What the Metric Measures

The CryptoQuant chart tracking retail investor demand measures transaction volume from wallets sending between $0 and $10,000 in Bitcoin, expressed as a 30-day moving average and a 30-day percentage change. This bracket captures the behavior of smaller participants rather than institutional flows or whale activity. When the 30-day change is positive and rising, retail is entering or increasing activity. When it turns negative and deepens, retail is withdrawing or reducing on-chain engagement.

The chart covers July 2021 through early 2026. The 30-day change reading has just reached negative 10%, the lowest level since January 2025. A horizontal arrow on the chart’s right side connects that January 2025 low to the current reading, placing both in the same shaded reference zone and making the comparison direct.

What the Chart Shows Across the Full Period

Reading left to right, the retail demand change oscillated sharply through 2021 and 2022, with the green spikes of positive demand coinciding with Bitcoin’s rally toward $60,000 and the red troughs deepening as the 2022 bear market took price toward $20,000. The deepest red readings on the chart, reaching toward negative 15%, occurred during the most acute phases of that bear market. Retail demand collapsed as price did, confirming the historical pattern the source analysis identifies: retail activity rises sharply when Bitcoin performs well and contracts just as quickly when it corrects.

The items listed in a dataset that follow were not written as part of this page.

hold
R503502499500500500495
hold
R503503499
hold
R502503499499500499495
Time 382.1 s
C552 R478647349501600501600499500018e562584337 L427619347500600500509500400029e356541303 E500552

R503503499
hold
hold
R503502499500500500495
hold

The 2023 and 2024 recovery brought the demand change back into positive territory, with green spikes accompanying price recovery through $40,000 and then the run toward $100,000 through late 2024 and early 2025. Retail participation during the 2025 cycle peak was notably weaker than prior cycle peaks despite price reaching all-time highs. The green spikes were present but shorter and less sustained than those seen during the 2021 rally, a divergence the source analysis attributes in part to the arrival of spot Bitcoin ETFs providing an alternative access point that absorbed demand that would previously have appeared as on-chain retail activity.

The Current Reading

The 30-day retail demand change has now reached negative 10%, breaking below a period of relative stability that held for nearly a year. Through most of 2025, retail activity appeared relatively flat, oscillating near the zero line without the sharp spikes in either direction that defined earlier periods. That stability has now broken to the downside, reaching its lowest reading since January 2025 as Bitcoin’s price correction from above $100,000 toward the current $70,000 range has pulled smaller participants to the sidelines.

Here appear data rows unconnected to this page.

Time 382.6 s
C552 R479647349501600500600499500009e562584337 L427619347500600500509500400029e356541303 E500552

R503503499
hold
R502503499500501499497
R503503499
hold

The source analysis frames this deterioration in its historical context clearly. Periods of deeply negative retail demand change have historically been associated with corrections that are already well underway rather than corrections that are about to begin. The retail exit is a lagging confirmation of price weakness rather than a leading indicator of it. Retail tends to leave after the damage is done, not before.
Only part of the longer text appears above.